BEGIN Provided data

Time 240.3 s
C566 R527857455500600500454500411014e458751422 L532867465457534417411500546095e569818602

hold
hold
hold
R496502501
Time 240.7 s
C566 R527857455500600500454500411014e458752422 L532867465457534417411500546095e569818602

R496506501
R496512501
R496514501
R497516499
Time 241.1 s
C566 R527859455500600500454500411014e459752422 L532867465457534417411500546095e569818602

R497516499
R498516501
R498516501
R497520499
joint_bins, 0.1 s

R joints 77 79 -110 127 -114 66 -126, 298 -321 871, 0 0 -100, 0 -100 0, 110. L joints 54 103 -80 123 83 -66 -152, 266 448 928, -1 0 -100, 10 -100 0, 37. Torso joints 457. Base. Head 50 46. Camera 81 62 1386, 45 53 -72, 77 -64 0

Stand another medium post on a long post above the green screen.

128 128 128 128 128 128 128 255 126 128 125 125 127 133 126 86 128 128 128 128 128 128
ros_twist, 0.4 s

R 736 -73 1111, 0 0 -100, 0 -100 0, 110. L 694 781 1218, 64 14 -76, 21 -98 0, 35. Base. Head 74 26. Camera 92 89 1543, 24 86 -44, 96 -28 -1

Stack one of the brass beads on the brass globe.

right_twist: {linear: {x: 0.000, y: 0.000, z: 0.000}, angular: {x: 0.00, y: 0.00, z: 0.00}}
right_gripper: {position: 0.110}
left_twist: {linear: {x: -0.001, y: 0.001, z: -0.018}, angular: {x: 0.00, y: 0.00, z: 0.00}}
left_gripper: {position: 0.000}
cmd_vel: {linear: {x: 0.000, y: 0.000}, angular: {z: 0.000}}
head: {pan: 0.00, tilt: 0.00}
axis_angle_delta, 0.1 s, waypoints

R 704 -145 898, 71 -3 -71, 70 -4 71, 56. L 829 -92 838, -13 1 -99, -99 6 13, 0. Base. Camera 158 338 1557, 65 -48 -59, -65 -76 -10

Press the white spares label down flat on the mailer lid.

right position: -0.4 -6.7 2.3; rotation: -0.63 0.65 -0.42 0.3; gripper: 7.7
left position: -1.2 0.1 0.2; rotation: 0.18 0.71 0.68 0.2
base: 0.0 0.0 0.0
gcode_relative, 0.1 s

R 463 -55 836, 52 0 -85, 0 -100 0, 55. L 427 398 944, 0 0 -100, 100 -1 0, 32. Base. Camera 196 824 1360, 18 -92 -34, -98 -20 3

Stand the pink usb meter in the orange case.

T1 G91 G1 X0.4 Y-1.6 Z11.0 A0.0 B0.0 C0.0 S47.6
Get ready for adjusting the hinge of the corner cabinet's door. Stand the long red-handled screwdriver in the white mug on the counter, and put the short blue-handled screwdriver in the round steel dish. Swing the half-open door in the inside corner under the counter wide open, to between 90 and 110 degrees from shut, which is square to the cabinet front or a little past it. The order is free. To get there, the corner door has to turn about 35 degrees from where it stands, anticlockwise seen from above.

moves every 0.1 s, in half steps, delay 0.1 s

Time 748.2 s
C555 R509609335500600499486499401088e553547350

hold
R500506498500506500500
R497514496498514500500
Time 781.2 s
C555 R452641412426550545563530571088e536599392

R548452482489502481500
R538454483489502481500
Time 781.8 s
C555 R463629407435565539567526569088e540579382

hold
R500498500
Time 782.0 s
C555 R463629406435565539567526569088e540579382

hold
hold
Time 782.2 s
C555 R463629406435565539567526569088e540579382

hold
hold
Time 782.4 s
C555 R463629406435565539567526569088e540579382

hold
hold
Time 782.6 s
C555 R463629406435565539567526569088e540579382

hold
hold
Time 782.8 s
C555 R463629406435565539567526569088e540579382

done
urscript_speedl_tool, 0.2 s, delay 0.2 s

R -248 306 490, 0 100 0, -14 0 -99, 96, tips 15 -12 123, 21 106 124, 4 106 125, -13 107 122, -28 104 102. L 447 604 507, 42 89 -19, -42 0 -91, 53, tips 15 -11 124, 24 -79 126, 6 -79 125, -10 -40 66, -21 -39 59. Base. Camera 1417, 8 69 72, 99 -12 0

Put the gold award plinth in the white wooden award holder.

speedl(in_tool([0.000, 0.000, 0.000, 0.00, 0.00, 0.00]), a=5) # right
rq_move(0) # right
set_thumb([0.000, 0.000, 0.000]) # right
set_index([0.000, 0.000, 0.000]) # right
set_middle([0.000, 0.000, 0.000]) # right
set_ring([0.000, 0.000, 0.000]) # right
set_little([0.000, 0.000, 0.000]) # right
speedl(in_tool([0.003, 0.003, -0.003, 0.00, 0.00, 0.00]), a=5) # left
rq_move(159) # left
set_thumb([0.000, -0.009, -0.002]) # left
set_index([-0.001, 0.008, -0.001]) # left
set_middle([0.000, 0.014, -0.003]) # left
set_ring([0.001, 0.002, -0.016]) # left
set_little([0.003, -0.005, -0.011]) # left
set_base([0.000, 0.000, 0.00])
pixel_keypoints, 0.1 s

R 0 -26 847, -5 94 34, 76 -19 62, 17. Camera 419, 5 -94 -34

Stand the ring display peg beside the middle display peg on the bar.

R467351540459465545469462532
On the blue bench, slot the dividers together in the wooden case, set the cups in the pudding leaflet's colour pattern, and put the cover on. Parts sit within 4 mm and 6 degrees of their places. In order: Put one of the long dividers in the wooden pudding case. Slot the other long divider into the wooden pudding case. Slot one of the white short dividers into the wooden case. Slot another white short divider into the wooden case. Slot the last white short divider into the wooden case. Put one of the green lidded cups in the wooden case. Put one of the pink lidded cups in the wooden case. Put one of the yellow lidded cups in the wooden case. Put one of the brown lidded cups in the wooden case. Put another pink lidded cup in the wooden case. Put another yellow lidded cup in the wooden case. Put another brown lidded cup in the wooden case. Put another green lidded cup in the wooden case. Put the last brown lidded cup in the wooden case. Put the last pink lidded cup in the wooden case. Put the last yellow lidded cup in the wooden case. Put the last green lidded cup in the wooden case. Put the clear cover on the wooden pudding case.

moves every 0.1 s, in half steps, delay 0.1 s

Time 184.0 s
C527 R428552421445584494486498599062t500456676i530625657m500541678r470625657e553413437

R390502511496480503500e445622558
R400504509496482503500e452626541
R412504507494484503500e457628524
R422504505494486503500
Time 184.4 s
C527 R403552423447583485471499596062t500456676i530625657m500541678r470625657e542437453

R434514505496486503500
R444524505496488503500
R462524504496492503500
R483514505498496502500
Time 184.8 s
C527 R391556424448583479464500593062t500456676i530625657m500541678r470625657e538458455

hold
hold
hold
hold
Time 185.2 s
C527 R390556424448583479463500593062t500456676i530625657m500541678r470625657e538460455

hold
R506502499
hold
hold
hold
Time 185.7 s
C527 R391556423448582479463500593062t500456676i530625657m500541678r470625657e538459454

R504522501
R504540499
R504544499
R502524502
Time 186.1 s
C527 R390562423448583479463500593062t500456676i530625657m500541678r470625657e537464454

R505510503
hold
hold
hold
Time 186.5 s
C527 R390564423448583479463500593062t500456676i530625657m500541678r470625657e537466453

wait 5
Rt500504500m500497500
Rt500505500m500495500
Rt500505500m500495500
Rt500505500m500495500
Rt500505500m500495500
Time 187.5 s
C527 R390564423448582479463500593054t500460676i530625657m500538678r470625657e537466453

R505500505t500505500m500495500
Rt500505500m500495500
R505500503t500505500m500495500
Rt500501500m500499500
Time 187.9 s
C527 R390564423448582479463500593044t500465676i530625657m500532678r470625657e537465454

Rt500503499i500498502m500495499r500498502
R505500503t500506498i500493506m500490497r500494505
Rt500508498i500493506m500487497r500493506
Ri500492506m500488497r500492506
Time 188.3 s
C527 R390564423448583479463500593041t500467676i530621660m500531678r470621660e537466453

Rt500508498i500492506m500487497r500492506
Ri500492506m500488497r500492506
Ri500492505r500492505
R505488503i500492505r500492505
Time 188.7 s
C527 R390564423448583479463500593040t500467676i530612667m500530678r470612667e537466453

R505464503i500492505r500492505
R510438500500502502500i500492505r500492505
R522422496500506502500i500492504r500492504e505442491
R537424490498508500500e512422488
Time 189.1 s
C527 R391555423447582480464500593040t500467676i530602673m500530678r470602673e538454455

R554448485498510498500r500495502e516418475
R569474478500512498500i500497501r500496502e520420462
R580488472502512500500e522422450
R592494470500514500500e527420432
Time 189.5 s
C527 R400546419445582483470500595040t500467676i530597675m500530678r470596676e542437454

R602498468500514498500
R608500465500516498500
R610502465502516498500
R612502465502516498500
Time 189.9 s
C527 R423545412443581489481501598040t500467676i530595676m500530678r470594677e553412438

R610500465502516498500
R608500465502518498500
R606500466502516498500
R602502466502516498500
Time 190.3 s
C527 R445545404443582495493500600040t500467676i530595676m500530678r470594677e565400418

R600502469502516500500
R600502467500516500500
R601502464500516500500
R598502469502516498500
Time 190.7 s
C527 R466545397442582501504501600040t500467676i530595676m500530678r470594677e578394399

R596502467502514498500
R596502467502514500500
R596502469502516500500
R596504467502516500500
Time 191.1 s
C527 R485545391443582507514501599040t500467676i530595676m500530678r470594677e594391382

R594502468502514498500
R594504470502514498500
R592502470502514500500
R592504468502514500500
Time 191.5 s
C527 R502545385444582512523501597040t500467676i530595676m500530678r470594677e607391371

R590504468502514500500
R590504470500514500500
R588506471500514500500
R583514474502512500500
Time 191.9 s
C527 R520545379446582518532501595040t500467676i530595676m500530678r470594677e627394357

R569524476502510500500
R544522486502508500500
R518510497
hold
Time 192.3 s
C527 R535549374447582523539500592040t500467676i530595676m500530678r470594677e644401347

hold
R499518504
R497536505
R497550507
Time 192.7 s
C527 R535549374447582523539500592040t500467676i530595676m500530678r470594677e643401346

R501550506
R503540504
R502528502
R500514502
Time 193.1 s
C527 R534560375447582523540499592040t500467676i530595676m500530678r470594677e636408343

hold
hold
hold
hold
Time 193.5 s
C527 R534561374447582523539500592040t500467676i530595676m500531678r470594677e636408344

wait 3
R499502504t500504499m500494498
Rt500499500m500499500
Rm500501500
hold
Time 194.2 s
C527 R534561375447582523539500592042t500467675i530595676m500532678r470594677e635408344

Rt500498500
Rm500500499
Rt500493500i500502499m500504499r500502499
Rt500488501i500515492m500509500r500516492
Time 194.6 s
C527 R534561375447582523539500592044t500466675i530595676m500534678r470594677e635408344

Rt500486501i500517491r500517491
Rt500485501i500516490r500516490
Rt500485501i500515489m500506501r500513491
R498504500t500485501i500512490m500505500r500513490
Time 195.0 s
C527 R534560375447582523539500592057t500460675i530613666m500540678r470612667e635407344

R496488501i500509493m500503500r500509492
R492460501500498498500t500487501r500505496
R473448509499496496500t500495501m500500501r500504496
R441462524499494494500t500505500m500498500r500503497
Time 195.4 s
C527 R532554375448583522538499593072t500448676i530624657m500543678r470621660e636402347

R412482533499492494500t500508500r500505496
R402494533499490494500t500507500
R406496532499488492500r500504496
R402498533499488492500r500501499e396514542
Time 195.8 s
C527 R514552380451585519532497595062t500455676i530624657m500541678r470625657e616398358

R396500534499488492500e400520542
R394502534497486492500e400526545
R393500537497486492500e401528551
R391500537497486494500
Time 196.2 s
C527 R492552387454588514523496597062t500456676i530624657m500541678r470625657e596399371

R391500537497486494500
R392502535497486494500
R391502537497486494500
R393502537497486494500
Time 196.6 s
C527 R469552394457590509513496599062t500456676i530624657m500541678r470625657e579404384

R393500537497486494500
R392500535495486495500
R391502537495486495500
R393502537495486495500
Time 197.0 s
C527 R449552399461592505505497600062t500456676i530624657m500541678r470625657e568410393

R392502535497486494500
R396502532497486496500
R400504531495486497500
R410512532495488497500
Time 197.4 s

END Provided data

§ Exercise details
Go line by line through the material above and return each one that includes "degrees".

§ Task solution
Get ready for adjusting the hinge of the corner cabinet's door. Stand the long red-handled screwdriver in the white mug on the counter, and put the short blue-handled screwdriver in the round steel dish. Swing the half-open door in the inside corner under the counter wide open, to between 90 and 110 degrees from shut, which is square to the cabinet front or a little past it. The order is free. To get there, the corner door has to turn about 35 degrees from where it stands, anticlockwise seen from above.
On the blue bench, slot the dividers together in the wooden case, set the cups in the pudding leaflet's colour pattern, and put the cover on. Parts sit within 4 mm and 6 degrees of their places. In order: Put one of the long dividers in the wooden pudding case. Slot the other long divider into the wooden pudding case. Slot one of the white short dividers into the wooden case. Slot another white short divider into the wooden case. Slot the last white short divider into the wooden case. Put one of the green lidded cups in the wooden case. Put one of the pink lidded cups in the wooden case. Put one of the yellow lidded cups in the wooden case. Put one of the brown lidded cups in the wooden case. Put another pink lidded cup in the wooden case. Put another yellow lidded cup in the wooden case. Put another brown lidded cup in the wooden case. Put another green lidded cup in the wooden case. Put the last brown lidded cup in the wooden case. Put the last pink lidded cup in the wooden case. Put the last yellow lidded cup in the wooden case. Put the last green lidded cup in the wooden case. Put the clear cover on the wooden pudding case.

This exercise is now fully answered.